La controversia del servicio y las políticas inflexibles
A pesar de la buena acogida de su cocina, el servicio y ciertas normas del restaurante eran un notable punto de fricción. El aspecto más criticado, y que generó las reseñas más negativas, fue la estricta política de no permitir compartir menús. Esta norma, explícitamente indicada, resultaba incomprensible y poco flexible para algunos clientes, especialmente para aquellos que no tenían mucho apetito o que simplemente deseaban probar varias cosas en pareja o grupo. La negativa rotunda a hacer excepciones, como permitir que dos personas compartieran medio menú, provocó que algunos clientes se sintieran maltratados y optaran por abandonar el local.
Las opiniones de restaurantes sobre La Casona de Palmira reflejan una clara dualidad en el trato recibido. Mientras algunos clientes describen al personal como amable, cercano y eficiente, destacando un servicio ordenado que atendía por orden de llegada, otros relatan una experiencia completamente opuesta. Hablan de un trato distante, poco acogedor y con escasa disposición a ayudar, sintiendo que su presencia era una molestia. Esta inconsistencia en la atención al cliente sugiere que la experiencia podía variar drásticamente dependiendo del día o del personal de turno, generando una incertidumbre que no beneficia a ningún negocio de hostelería.
El alojamiento: el punto fuerte de La Casona
En marcado contraste con las críticas mixtas de su restaurante, el servicio de alojamiento de La Casona de Palmira recibía elogios casi unánimes. Los huéspedes que pernoctaban en sus instalaciones destacaban de forma consistente la calidad de las habitaciones. Se describen como espaciosas, impecablemente limpias y muy cómodas, un refugio perfecto tras una larga jornada de actividad física. La comodidad de las camas era un detalle frecuentemente subrayado, algo esencial para garantizar un buen descanso.

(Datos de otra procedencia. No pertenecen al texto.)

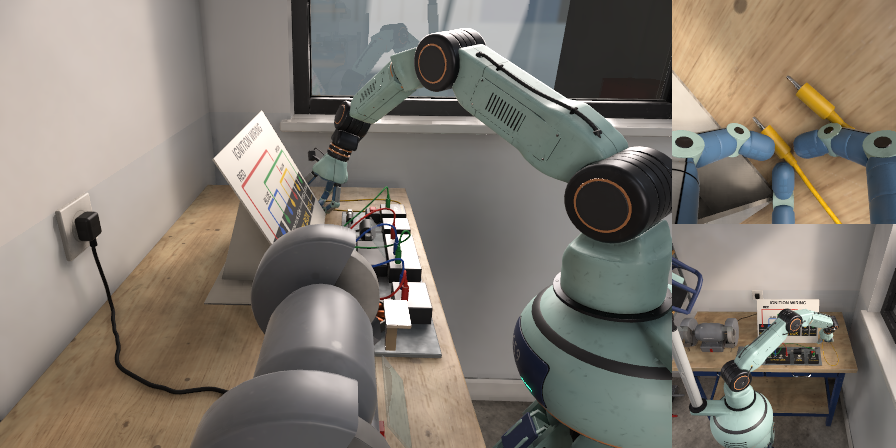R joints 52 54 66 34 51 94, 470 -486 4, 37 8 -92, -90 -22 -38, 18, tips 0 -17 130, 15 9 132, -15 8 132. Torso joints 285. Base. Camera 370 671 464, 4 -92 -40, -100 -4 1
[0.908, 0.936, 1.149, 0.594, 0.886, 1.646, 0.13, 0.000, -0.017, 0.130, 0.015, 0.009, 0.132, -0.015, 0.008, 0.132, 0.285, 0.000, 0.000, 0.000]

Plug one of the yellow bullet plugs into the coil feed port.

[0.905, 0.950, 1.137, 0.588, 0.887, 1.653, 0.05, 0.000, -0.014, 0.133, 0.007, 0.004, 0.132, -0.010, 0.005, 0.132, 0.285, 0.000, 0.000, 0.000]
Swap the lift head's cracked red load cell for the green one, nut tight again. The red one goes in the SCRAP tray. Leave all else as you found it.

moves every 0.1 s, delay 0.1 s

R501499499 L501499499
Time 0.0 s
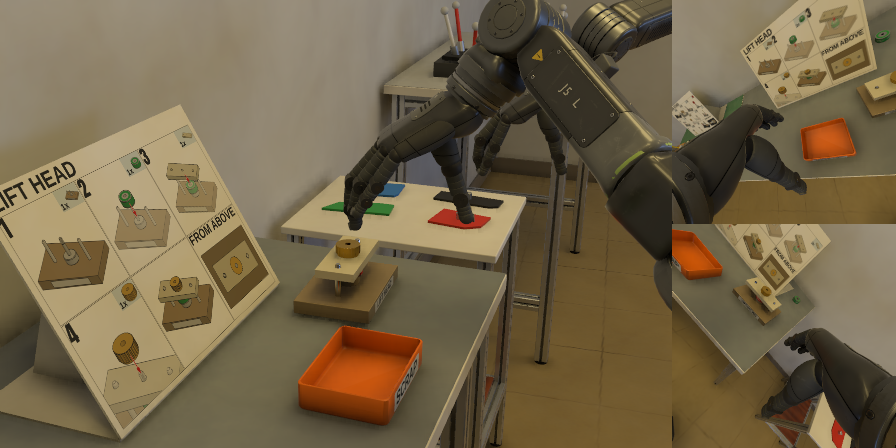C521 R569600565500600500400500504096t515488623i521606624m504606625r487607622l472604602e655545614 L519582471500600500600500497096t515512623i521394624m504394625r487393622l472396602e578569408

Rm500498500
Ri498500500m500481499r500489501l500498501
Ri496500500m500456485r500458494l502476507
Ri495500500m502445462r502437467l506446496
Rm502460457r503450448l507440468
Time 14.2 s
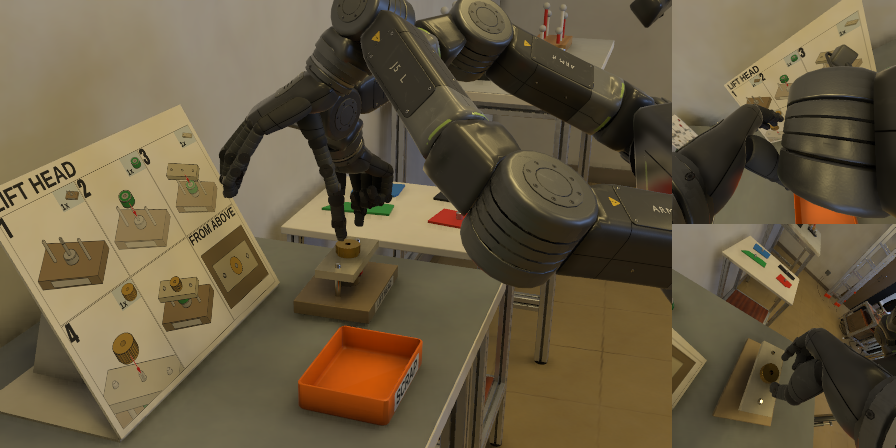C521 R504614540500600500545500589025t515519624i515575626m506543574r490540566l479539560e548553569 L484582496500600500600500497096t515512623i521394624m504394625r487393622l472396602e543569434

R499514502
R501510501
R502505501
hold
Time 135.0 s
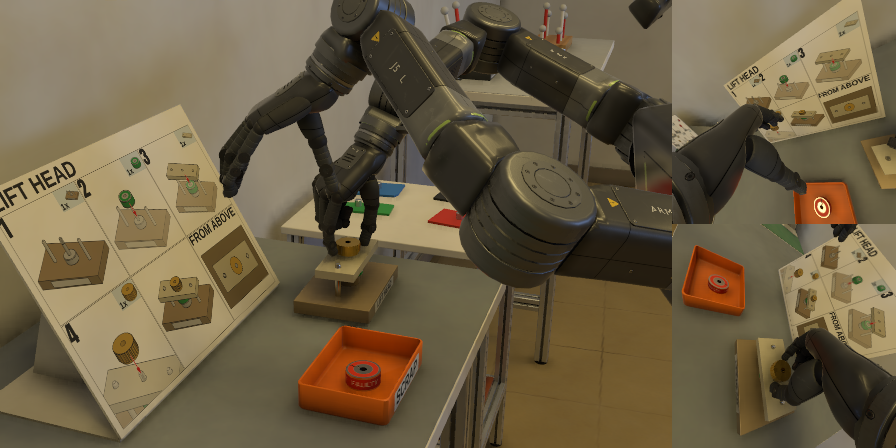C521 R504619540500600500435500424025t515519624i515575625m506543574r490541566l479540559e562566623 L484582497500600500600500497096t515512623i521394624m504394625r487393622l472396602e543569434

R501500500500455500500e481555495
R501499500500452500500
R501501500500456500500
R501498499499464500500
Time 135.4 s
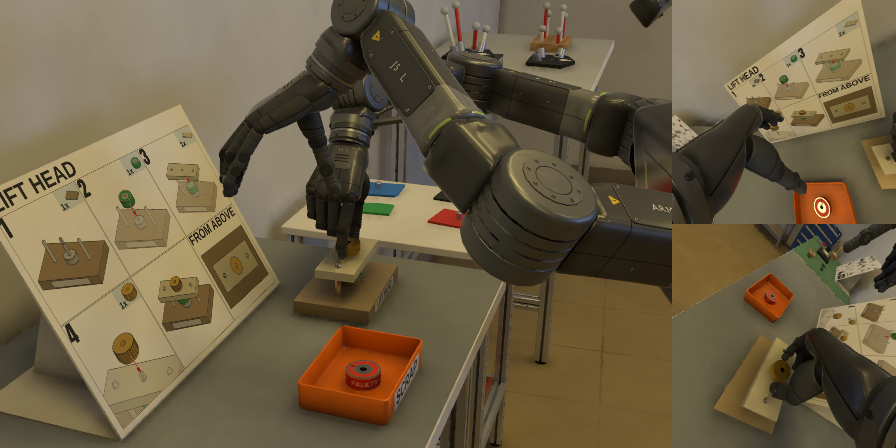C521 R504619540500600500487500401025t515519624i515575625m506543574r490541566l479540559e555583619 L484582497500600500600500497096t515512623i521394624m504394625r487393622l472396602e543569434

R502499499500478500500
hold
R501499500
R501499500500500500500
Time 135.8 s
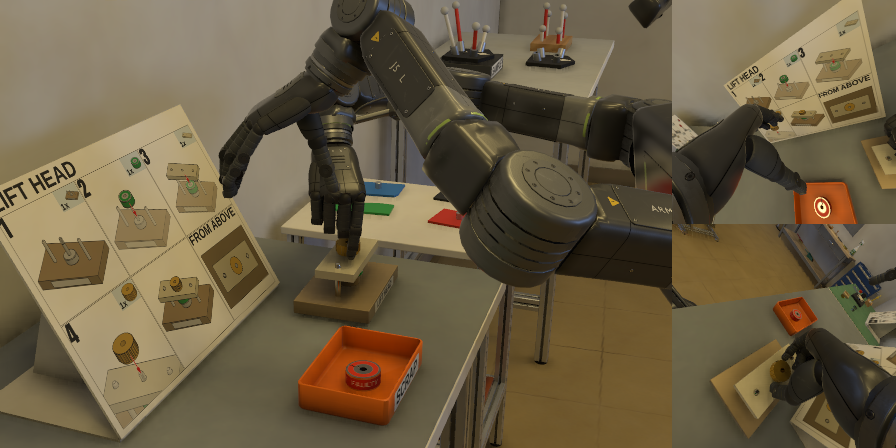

El desayuno también acumulaba valoraciones excelentes, calificado como abundante, variado y delicioso, proporcionando el combustible necesario para afrontar las rutas de montaña. Pero el factor diferencial, mencionado en múltiples ocasiones, era el trato personal y atento de sus responsables, en particular de Marino, a quien muchos agradecen su paciencia y amabilidad. La experiencia en el alojamiento era, en general, tan positiva que muchos afirmaban que volverían sin dudarlo, consolidando esta faceta del negocio como su verdadero punto fuerte.
Un legado con luces y sombras
En definitiva, La Casona de Palmira deja un recuerdo complejo. Por un lado, un restaurante que ofrecía una comida casera de calidad, con platos típicos bien ejecutados y postres celebrados, pero cuya experiencia podía verse empañada por un servicio irregular y unas políticas comerciales rígidas que no se adaptaban a las necesidades de todos los visitantes. Por otro lado, un alojamiento que cumplía y superaba las expectativas, proporcionando confort, limpieza y un trato humano excepcional que fidelizaba a sus huéspedes. La Casona de Palmira es un ejemplo de cómo un mismo negocio puede generar percepciones diametralmente opuestas. Aunque ya no es posible reservar mesa ni habitación, su historia permanece en las reseñas y el recuerdo de los miles de viajeros que pasaron por sus puertas en Caín de Valdeón.